2005年、ロイヤルオークの基幹は自社開発のCal.3120(中央秒針)へと移行する。業界全体が垂直統合へ向かう潮流のなかで、エボーシュに依存する時代は静かに幕を閉じた。AP 2325は、ジャガー・ルクルトとの長い協働が育てた最後期の果実であり、自社製造へ舵を切る直前のオーデマ ピゲを映す一台といえる。

MECHANISM · 機構と仕様

技術解説

Technical breakdown

AP 2325は、ジャガー・ルクルトが開発した自動巻ベースムーブメント、Cal.889を基礎とする。オーデマ ピゲによる仕上げと一部仕様の調整を経て、独自の型番が与えられている。

基本構造

ローターは中央配置の全回転式で、ボールベアリング(玉軸受)によって軸支される。振動数は28,800vph (4Hz)、すなわち1秒あたり8振動で、秒針は滑らかに運針する。テンプ(振動を刻む調速車)にはグルシデュール(温度変化に強いベリリウム銅合金)が用いられ、耐震機構としてKif(キフ)を備える。中央秒針は、輪列から間接的に駆動される間接中央秒の方式を採る。石数は32石、パワーリザーブは38時間である。地板径は26.5mmで、薄型の自動巻として設計されている。

オーデマ ピゲによる仕上げ

ベースとなるCal.889との際立つ差は、仕上げと装飾にある。AP版の振り子状ローターは21金(21K)製で、ボールベアリングにはセラミックが採用される。セラミック球は金属球に比べ摩耗や潤滑の劣化に強く、長期の巻き上げ効率の維持に寄与するとされる。地板やブリッジには面取りやペルラージュ(微細な円状の研磨)等の手仕上げが施され、エボーシュを高級時計の水準へ引き上げている。

モジュール構造と派生

Cal.889ベースの強みは、文字盤側へ機能モジュールを重ねられる拡張性にある。AP 2325に指針式の曜日・日付モジュール2810を組み合わせた2325/2810は、ロイヤルオーク "デイデイト" Ref.26330に搭載された。曜日・日付・ムーンフェイズを示す2825モジュールは、ジュール・オーデマ系で用いられている。ロイヤルオーク オフショアのクロノグラフ系では、デュボア・デプラ製のクロノモジュールを889ベースに重ねる構成が採られた。基幹のAP 2325単体(日付のみ)は、ダイバーのオフショア スキューバや、ミレネリーの自動巻モデルの動力源となっている。

数値が示すもの

28,800vphという振動数は、当時のクロノメーター級自動巻として標準的な高振動帯にあたる。
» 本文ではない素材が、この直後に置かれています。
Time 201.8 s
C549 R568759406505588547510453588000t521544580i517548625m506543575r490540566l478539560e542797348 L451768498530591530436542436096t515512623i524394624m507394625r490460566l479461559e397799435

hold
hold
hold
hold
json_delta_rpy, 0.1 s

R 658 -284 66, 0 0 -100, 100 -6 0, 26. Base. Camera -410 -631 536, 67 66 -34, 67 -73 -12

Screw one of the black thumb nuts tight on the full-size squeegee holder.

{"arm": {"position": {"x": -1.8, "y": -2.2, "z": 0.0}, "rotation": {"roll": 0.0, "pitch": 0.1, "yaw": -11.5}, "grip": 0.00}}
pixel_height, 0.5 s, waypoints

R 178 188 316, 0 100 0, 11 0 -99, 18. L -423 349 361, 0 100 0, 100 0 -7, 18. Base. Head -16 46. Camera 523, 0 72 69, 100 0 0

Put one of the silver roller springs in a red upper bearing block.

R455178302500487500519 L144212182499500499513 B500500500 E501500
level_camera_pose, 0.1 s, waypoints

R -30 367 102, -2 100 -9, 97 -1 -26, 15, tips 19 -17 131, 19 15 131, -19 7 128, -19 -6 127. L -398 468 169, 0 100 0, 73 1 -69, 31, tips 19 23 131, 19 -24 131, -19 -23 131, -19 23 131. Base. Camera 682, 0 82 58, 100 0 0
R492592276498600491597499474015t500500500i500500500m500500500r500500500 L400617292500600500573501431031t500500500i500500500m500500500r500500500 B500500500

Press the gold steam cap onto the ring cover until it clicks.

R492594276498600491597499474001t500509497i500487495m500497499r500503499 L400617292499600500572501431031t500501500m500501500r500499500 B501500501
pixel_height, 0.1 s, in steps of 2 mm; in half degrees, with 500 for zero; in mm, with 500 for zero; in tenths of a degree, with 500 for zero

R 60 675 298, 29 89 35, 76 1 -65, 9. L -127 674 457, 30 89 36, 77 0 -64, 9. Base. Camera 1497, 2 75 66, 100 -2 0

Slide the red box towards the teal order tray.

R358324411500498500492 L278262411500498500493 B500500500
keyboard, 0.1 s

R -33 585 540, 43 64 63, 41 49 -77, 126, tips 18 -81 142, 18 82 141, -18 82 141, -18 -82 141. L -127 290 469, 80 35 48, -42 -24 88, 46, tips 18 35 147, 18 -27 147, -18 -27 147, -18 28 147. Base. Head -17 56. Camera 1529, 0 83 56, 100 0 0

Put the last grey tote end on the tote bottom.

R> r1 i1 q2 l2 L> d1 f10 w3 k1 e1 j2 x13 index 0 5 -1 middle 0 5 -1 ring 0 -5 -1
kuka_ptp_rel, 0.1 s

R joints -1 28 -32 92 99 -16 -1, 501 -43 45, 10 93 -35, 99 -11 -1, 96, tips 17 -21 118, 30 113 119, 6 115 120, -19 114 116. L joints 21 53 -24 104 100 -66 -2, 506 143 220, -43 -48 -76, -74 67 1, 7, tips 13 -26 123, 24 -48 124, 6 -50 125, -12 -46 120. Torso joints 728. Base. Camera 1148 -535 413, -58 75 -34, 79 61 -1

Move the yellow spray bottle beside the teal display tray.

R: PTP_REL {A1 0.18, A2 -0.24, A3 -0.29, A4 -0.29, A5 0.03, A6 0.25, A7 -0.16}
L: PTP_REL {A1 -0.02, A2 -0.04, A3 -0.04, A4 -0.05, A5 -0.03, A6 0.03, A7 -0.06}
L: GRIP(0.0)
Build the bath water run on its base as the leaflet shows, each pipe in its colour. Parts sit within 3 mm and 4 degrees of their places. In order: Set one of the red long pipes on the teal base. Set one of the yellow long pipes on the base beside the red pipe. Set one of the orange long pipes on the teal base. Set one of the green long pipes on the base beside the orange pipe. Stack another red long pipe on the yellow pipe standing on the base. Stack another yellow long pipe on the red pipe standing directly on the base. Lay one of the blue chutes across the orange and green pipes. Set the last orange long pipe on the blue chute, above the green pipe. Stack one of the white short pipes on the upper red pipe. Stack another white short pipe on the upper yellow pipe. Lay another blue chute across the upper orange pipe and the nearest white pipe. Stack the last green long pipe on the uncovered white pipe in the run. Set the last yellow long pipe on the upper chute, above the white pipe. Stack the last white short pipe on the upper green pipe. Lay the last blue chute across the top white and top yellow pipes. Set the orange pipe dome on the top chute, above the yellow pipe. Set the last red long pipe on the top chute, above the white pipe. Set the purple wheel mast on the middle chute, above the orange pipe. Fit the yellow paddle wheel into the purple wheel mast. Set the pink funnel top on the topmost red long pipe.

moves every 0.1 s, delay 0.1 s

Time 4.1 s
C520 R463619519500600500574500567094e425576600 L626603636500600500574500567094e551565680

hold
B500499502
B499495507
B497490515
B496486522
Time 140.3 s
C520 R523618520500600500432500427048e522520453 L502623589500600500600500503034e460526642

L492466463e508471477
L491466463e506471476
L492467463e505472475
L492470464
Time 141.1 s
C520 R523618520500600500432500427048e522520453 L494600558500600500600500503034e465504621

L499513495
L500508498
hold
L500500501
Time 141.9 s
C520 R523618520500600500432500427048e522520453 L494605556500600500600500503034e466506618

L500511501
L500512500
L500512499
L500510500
振動数が高いほど外乱に対する復元力が増し、姿勢差(時計の置き方による精度差)を抑えやすくなる。一方で薄型を保つ設計上、香箱(ぜんまいを収める部品)の容量との兼ね合いから、パワーリザーブは38時間に落ち着いている。

保守という視点

889は多くの高級ブランドに供給された実績を持つベースであり、構造が広く知られている。モジュールを土台から分離できる設計は、機能部の整備や交換を行ううえでも理に適う。派手な独自機構を掲げるキャリバーではないが、確かな基礎設計とAPの仕上げが、その堅実な評価を支えている。